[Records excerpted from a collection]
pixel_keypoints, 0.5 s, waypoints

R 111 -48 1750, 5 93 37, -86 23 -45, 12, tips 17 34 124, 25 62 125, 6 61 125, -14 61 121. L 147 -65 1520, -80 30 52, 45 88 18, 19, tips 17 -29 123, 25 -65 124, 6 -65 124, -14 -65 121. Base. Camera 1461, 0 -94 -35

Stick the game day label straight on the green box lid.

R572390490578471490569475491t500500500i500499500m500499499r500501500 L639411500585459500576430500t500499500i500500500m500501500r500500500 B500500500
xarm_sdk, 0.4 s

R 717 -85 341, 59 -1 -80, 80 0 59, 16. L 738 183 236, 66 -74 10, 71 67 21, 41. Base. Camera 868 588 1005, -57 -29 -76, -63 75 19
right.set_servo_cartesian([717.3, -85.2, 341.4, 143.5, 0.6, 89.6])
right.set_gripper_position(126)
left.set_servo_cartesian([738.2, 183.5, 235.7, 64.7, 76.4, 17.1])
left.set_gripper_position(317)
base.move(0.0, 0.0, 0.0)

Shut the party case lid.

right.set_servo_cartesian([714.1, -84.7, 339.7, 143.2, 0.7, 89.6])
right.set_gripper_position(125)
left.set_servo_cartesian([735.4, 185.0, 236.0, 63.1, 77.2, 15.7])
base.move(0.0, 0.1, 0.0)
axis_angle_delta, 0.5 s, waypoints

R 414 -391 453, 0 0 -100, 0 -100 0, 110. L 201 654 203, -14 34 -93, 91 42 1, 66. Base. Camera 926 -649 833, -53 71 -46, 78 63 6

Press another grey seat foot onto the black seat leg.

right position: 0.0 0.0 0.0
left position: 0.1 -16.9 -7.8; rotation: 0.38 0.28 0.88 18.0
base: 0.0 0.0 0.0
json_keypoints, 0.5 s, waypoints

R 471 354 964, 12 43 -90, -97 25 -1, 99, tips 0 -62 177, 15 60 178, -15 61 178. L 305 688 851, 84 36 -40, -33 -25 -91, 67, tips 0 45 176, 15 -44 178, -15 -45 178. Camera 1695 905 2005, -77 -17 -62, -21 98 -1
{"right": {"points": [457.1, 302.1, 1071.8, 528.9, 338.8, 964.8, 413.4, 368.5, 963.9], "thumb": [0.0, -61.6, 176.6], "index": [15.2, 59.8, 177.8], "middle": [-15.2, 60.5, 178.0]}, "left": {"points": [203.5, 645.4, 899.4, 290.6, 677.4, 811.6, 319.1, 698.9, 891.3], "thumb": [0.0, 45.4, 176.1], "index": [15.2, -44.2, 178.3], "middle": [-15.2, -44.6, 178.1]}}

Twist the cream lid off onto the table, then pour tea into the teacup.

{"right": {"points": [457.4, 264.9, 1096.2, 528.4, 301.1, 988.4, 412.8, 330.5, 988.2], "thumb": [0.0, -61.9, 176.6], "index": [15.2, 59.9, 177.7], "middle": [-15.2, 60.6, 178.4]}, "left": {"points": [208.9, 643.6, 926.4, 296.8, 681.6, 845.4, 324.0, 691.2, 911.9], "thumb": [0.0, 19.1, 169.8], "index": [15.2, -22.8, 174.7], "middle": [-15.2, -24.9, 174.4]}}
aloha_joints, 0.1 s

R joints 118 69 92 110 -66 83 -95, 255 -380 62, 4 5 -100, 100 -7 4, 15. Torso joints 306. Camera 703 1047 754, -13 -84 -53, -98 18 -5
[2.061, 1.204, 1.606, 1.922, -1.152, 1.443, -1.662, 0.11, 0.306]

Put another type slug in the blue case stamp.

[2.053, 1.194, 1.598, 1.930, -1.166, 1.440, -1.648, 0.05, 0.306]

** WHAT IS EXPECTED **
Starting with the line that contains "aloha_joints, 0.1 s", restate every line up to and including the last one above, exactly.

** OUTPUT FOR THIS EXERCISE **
aloha_joints, 0.1 s

R joints 118 69 92 110 -66 83 -95, 255 -380 62, 4 5 -100, 100 -7 4, 15. Torso joints 306. Camera 703 1047 754, -13 -84 -53, -98 18 -5
[2.061, 1.204, 1.606, 1.922, -1.152, 1.443, -1.662, 0.11, 0.306]

Put another type slug in the blue case stamp.

[2.053, 1.194, 1.598, 1.930, -1.166, 1.440, -1.648, 0.05, 0.306]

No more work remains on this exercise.